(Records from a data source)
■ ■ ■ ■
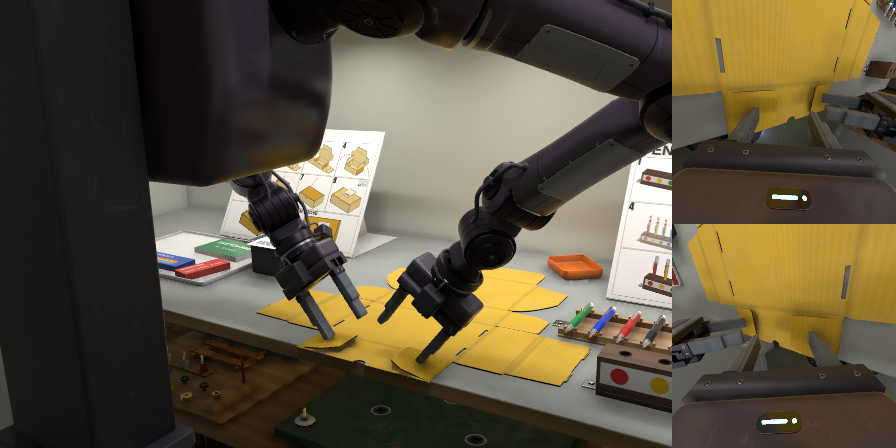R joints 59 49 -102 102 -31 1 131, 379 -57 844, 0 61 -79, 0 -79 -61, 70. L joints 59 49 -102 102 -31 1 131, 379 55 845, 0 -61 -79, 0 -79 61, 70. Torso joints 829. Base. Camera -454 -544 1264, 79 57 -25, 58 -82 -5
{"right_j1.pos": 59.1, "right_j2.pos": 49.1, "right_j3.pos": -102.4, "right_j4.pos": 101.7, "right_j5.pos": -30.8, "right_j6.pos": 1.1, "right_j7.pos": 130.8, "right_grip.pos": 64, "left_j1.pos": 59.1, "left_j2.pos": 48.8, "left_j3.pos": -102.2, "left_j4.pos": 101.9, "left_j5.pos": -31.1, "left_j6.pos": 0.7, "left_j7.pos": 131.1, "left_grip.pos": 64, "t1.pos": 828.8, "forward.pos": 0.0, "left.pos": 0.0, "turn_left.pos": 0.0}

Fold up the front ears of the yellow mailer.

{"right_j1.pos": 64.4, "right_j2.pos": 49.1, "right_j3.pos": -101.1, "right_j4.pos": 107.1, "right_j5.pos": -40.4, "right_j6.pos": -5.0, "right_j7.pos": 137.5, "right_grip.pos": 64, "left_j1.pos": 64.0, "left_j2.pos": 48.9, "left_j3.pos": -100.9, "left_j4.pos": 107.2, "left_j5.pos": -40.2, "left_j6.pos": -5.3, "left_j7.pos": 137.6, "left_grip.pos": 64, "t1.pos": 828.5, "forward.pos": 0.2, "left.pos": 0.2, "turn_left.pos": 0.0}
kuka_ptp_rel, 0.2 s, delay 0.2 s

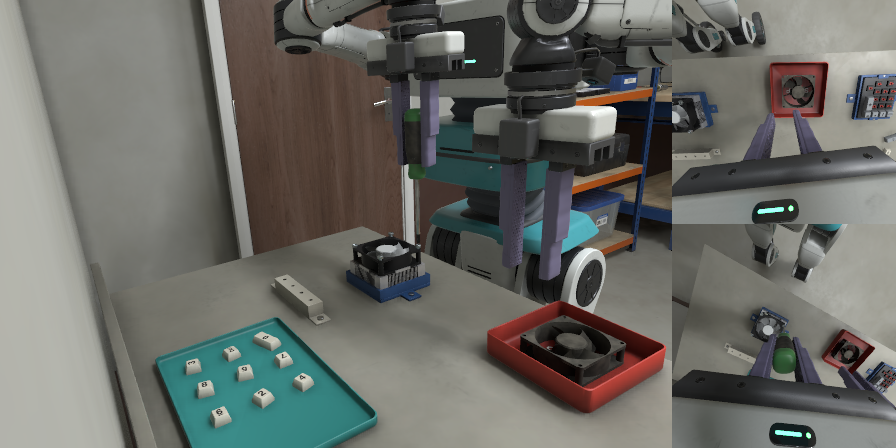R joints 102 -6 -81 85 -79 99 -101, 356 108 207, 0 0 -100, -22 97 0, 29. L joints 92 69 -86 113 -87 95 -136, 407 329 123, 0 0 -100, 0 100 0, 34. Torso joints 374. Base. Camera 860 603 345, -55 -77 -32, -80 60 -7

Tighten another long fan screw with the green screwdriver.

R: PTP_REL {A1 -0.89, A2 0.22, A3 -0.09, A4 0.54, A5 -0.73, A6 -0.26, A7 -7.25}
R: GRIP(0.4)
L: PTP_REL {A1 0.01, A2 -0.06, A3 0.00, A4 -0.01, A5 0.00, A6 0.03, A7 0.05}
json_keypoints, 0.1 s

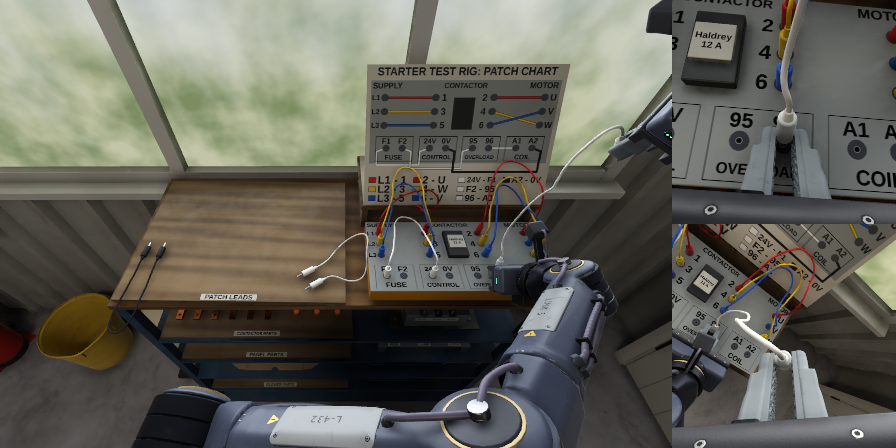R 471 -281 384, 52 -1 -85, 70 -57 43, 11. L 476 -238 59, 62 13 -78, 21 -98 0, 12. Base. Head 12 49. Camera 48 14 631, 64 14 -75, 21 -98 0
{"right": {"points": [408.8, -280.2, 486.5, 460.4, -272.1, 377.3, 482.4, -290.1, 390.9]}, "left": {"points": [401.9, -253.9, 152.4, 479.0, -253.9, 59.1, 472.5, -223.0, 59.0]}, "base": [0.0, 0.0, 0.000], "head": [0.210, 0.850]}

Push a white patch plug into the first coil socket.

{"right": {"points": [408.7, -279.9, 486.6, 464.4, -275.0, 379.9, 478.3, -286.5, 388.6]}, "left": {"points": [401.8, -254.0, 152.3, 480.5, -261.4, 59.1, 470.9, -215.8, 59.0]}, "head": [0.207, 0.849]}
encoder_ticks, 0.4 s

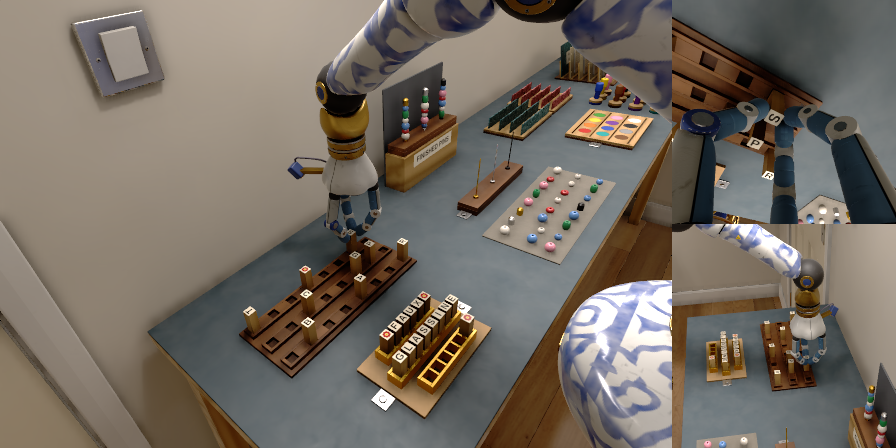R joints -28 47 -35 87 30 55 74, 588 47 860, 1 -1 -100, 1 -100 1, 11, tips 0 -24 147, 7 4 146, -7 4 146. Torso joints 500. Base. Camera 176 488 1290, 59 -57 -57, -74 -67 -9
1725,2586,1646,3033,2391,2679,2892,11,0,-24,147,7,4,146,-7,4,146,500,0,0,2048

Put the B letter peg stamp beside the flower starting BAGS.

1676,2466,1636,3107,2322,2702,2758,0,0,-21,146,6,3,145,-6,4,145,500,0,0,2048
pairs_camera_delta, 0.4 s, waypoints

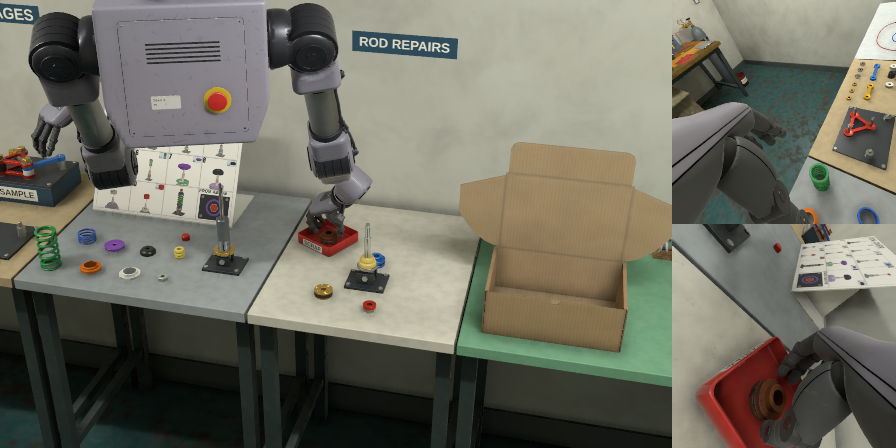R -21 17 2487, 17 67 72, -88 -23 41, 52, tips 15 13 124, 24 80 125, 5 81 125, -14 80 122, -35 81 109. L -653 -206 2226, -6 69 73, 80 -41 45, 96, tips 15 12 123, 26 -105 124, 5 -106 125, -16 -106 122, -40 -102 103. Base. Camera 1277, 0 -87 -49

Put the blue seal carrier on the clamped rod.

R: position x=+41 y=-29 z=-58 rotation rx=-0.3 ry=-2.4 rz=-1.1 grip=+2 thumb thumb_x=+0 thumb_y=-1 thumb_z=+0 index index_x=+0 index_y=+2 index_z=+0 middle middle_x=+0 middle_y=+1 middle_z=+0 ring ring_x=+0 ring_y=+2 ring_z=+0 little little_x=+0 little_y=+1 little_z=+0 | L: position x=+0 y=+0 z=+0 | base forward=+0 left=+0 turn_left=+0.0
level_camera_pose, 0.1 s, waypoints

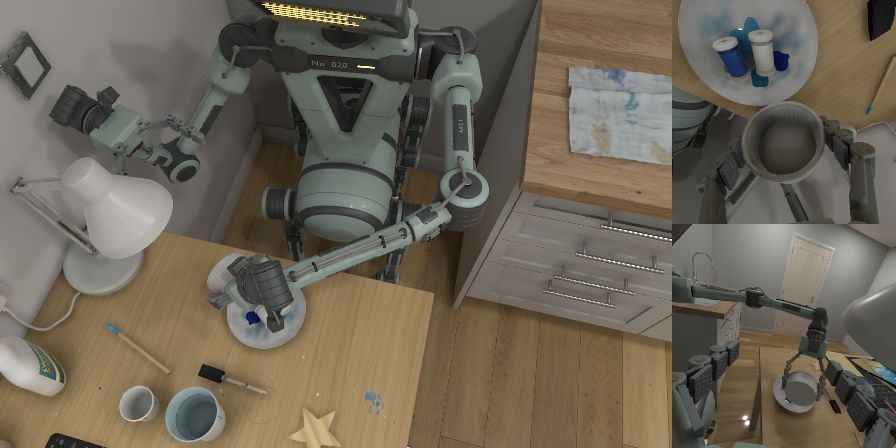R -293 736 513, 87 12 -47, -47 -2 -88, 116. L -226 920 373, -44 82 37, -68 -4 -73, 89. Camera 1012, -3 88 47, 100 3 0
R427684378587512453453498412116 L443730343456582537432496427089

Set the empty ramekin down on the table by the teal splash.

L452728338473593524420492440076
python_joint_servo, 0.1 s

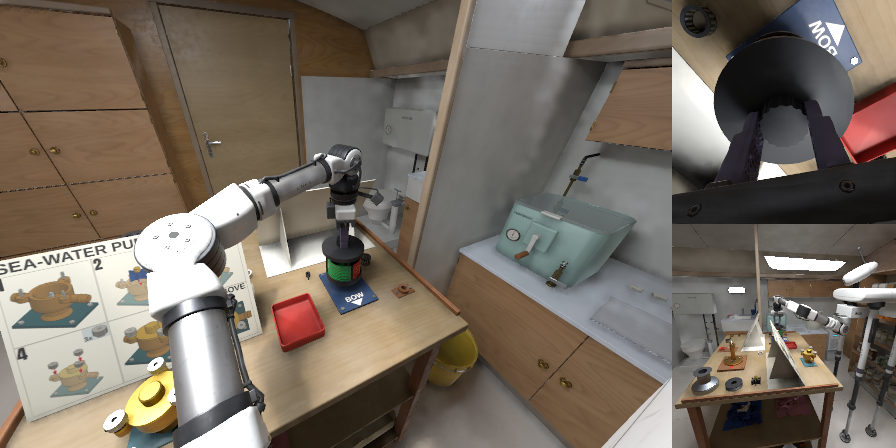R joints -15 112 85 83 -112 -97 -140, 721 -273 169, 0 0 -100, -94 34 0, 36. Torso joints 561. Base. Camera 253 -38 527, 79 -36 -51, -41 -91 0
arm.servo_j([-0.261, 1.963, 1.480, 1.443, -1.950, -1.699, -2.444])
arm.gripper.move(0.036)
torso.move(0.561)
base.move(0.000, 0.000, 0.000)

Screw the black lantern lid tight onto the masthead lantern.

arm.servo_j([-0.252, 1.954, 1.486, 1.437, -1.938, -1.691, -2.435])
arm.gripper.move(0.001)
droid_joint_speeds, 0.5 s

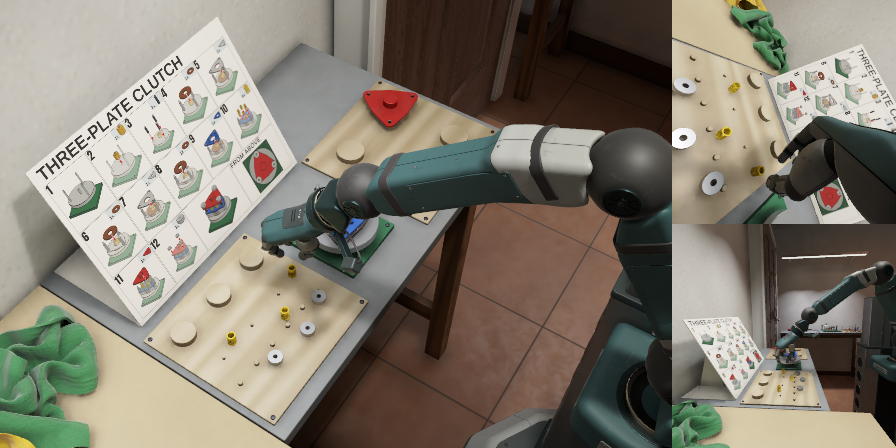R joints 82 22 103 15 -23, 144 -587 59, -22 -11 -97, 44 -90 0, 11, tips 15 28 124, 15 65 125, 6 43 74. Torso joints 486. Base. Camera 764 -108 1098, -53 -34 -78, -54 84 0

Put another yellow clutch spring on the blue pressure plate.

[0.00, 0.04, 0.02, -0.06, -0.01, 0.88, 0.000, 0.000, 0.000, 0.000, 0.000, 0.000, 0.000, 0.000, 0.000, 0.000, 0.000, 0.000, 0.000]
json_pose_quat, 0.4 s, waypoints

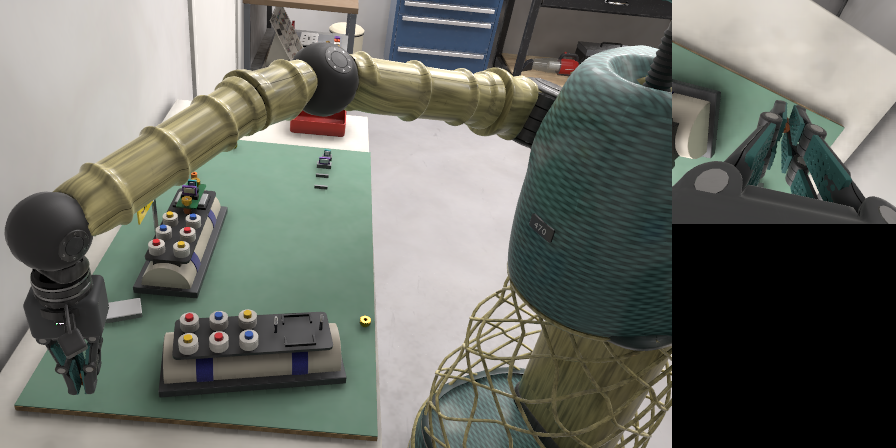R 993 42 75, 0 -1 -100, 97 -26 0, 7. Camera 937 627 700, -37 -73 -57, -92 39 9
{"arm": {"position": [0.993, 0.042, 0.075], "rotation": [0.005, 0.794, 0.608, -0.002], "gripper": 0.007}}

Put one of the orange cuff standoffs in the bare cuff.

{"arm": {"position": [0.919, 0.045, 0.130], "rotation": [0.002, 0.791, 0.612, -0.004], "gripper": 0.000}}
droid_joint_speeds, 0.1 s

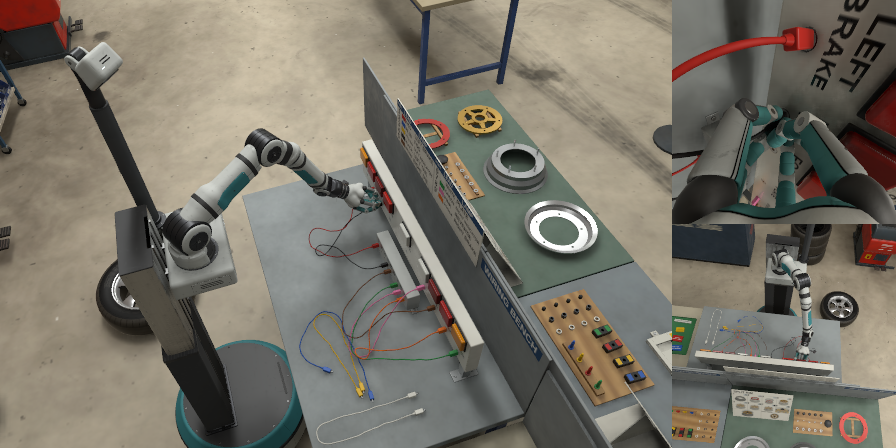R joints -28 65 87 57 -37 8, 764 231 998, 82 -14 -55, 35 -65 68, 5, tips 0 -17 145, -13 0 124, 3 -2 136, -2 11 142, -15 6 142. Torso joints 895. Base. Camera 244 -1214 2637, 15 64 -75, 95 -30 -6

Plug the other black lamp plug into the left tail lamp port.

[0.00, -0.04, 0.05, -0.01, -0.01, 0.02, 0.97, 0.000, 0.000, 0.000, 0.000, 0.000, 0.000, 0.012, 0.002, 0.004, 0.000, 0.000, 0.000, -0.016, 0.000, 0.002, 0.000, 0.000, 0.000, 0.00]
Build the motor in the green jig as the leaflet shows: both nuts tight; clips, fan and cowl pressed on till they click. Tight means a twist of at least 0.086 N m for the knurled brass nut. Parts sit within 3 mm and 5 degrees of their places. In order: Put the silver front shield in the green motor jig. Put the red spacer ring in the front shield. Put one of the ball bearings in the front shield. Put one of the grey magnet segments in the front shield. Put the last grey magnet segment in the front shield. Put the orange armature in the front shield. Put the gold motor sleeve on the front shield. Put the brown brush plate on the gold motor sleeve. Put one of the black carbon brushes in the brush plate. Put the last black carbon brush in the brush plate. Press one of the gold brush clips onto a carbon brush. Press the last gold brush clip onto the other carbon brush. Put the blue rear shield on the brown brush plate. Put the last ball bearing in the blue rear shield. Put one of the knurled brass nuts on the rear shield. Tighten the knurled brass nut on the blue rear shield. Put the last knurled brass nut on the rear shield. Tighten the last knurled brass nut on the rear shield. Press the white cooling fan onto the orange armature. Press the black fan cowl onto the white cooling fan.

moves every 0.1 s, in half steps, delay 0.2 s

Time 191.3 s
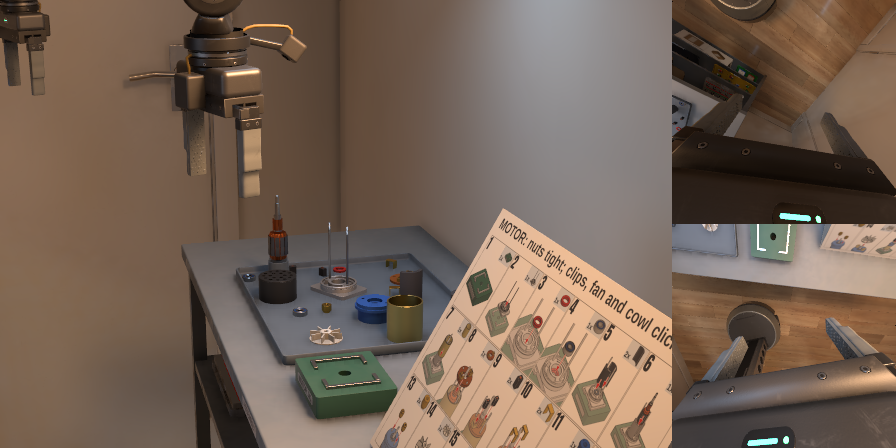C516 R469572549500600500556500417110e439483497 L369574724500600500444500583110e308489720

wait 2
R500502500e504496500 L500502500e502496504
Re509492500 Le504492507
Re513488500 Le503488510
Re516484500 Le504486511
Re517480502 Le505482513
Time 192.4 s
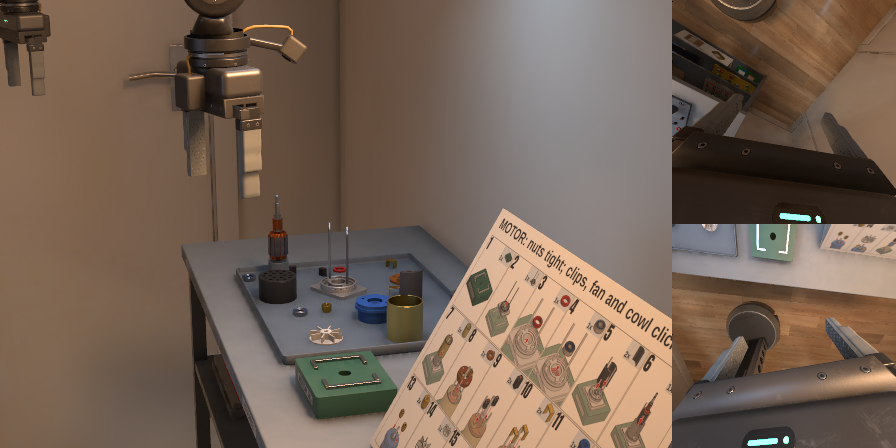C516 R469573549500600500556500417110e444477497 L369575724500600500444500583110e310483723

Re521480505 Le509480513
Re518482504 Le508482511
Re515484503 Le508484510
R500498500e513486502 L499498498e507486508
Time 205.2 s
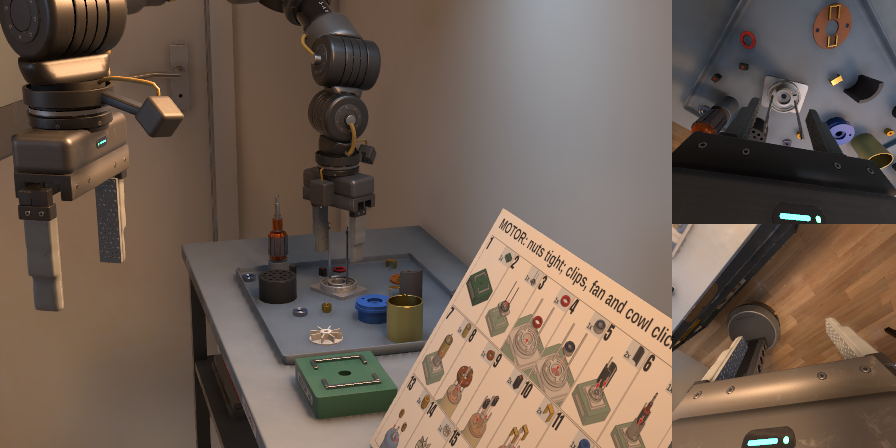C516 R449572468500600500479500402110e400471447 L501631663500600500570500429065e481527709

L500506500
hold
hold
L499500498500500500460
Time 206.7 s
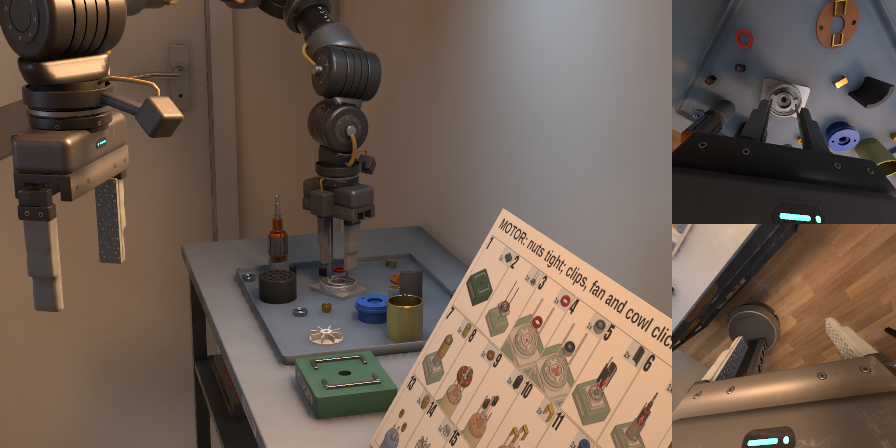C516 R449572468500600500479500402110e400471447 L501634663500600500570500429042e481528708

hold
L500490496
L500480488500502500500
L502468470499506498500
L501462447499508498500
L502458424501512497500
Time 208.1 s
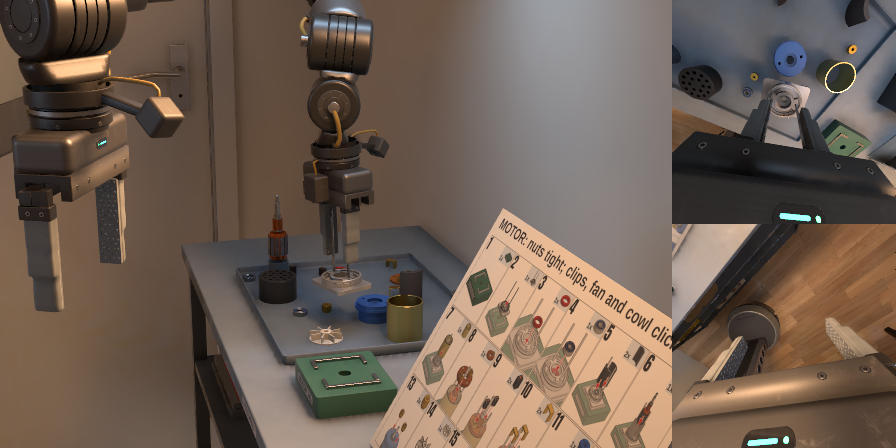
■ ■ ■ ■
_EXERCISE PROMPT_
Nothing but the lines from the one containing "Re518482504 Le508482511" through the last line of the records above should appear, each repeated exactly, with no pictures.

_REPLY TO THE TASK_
Re518482504 Le508482511
Re515484503 Le508484510
R500498500e513486502 L499498498e507486508
Time 205.2 s
C516 R449572468500600500479500402110e400471447 L501631663500600500570500429065e481527709

L500506500
hold
hold
L499500498500500500460
Time 206.7 s
C516 R449572468500600500479500402110e400471447 L501634663500600500570500429042e481528708

hold
L500490496
L500480488500502500500
L502468470499506498500
L501462447499508498500
L502458424501512497500
Time 208.1 s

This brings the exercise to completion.